Household Insecticide – Innovation led growth strategy. The biggest challenge is profitability in this segment and hence the focus is on driving growth for liquids. Liquids now contribute 25% of brand (vs 10% share two years ago). The liquid vaporizer product registered 95% growth in FY14 led by the new product – fits all machines which has worked well supported by aggressive marketing communication. Though Maxo is No.4 in liquids category, it is the fastest growing brand (off a small base) and mgmt is aiming to grow its contribution to ~40% of brand revenue over the medium term.
JYL is looking to introduce Maxo Genius Next Generation Liquid Vaporiser in July’14 which would help to grow in premium segment as per mgmt – this comes with differentiated positioning. Within coils, low smoke coils (launch in JQ’14) should aid growth.
Personal wash – Building on the differentiated positioning. Margo brand grew 28% in FY14 (vs de-growth in overall soaps category). The growth drivers would be expanding geographical reach (making it more pan India), product innovation (recent successful launch of Glycerin variant) and leveraging beyond core into adjacent segments like face washes (in JQ’14).

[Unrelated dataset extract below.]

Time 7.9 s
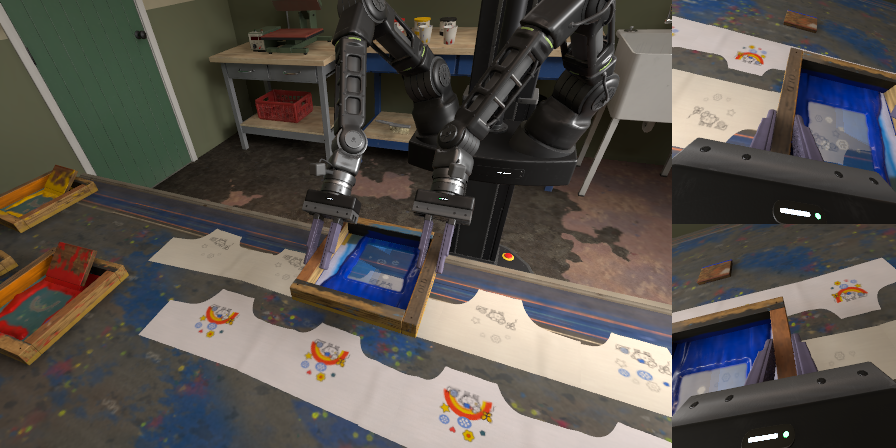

Laundry – Re-launch should help growth. This is one category where JYL did not do much in FY14. The re-launch of Henkogot delayed and is now expected to happen over the next month. This brand still grew 17% (Non-south at 28%). Mgmt hopes to revive this brand in a significant manner in FY15.
Fa brand removed from power brand list. JYL has decided not to put many resources behind the Fa brand owing to various competitive reasons, though this brand has grown well. As a result it has been removed from power brand list and now it is focused on six power brands – Henko, Ujala, MaxoMargo, Exo and Pril.
Debt levels come down. As of FY14 Net debt stood at Rs4bn vs Rs6bn in FY13.
ESOP scheme – to lead to ~3% dilution (maximum) over next three years.